One of music’s most widely travelled explorers and an indefatigable advocate for intercultural understanding and world peace, Jordi Savall here returns with another extraordinarily rich multicultural
musical offering: the music of the Balkans. As Savall writes in an introductory booklet note, he and his fellow musicians from different cultures “have delved into this extraordinary historical, traditional and even modern musical heritage to study, select and perform it, thereby creating a genuine intercultural dialogue between the different cultures that have so often been torn apart by dramatic, age-old conflicts.”
 
The result is a vivid collection of traditional (instrumental) folk songs and dances – some joyful, some melancholy – largely drawn from Ottoman and Sephardic repertories.
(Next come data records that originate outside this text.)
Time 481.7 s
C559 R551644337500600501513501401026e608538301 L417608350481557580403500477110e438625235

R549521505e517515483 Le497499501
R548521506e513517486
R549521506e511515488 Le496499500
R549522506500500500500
Five different ensembles have been configured for the different yet interrelated styles and traditions: Bulgarian and Macedonian, Gypsy and Hungarian, Serbian and Romanian, Turkish and Greek and Bosnian and Sephardic. The instrumentation is equally rich and includes accordions, violins, viols, lyres, guitars, ouds, a psaltery, percussion, ney and kaval flutes and a qanun (zither).
 
A lively ‘Balkan Prelude’ from Serbia but with Turkish elements opens the disc, with some dazzling accordion and percussion work especially. What follows is a veritable crosscultural smorgasbord, including a soulful Romanian doina and faster hora (dance), a jaunty Bulgarian chichovata, a raucous Greek sousta and a gypsy dances aplenty.

So infectious is the music, so passionate are the performances, that the only difficulty will be restraining yourself from weeping profusely or leaping onto a table and dancing with wild abandon. The recording and packaging are up to Alia Vox’s impeccable standards.